'.recme File Extension' Ransomware

The '.recme File Extension' Ransomware is a new version of the Scarab Ransomware, a Trojan that locks the recreational and work-related files on your PC so that you pay its ransom. The '.recme File Extension' Ransomware may overwrite the filenames or add extensions to them, as well as create text-based ransoming notes. Ignore the demands for payment, if possible, and use free recovery solutions for your media after uninstalling the '.recme File Extension' Ransomware with any trusted anti-malware product.

A Case of Impatient Extortion Abetted by Encryption

Alongside the also-just-released Dan@cock.email Ransomware, malware experts are confirming the simultaneous distribution of another version of the Scarab Ransomware's family, the '.recme File Extension' Ransomware. As a threat that's, likely, under the administrative management of a separate group of threat actors, the '.recme File Extension' Ransomware's distribution exploits are highly unpredictable potentially, although its data-locking features remain working seemingly, as usual. Infections associated with the threat can block most media-related file formats in a minimum of time and suppress any symptoms until afterward.

Instead of using a default cryptography API call, the '.recme File Extension' Ransomware uses an AES encryption feature with all of the data-enciphering information embedded inside the program. This attack may lock Word documents, JPG or BMP pictures, and a range of other file formats, while also appending '.recme' extensions into their names. Malware experts haven't confirmed the use of Base64-patterned renaming, which also is commonplace in the Scarab Ransomware's family, and can prevent users from identifying any specific files.

The '.recme File Extension' Ransomware also uses an aggressive variant of a Notepad ransoming message that is traditional in some members of the Trojan's family. The threat actors demand their ransom for unlocking the files within two days and claim that they'll publicize the corrupted files if they receive no payment. So far, malware researchers are finding no evidence of file-collecting or data-uploading features in the '.recme File Extension' Ransomware and such functions aren't typical of the Scarab Ransomware's numerous variants.

Keeping Your Files from Getting Wrecked by the '.recme File Extension' Ransomw

Timing-based pressure is an increasingly-seen addition to ransom notes from the Scarab Ransomware's variants, with other examples of different pressuring tactics at work including both the Scarabey Ransomware and the Scarab-Danger Ransomware. However, the associated threats are almost always bluffs.
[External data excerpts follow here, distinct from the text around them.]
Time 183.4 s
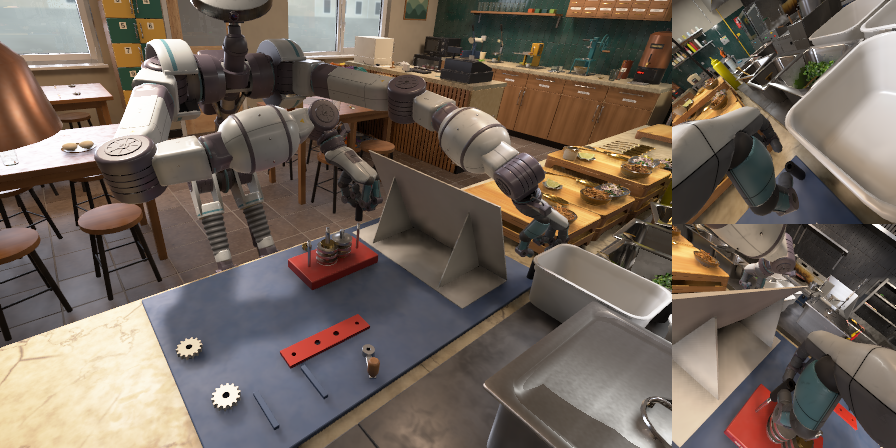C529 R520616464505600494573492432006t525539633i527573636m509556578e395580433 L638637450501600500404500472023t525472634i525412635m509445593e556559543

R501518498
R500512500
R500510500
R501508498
Since the '.recme File Extension' Ransomware doesn't include any spyware-related features of note, paying the ransom has no impact on the publicizing of any data. Malware experts also recommend testing all free decryption programs before you pay for a criminal's equivalent software.

Default Windows backups are routine targets of deletion by the '.recme File Extension' Ransomware and other versions of the Scarab Ransomware, such as May's Scarab-Walker Ransomware, Scarab-Horsia Ransomware, and Scarab-Osk Ransomware. Keep your backups on another device, such as a portable USB or cloud service, for protecting your media from these threats. Many anti-malware products also are capable of intercepting and deleting the '.recme File Extension' Ransomware at its installation point, such as an e-mail attachment, as well as after infection.

It shouldn't be surprising that criminals who harm strangers' files for money are also dishonest. The '.recme File Extension' Ransomware is a repeating example of an underground industry that makes its money from the gullible and irresponsible, and it's up to individual PC users to keep those profits as low as possible.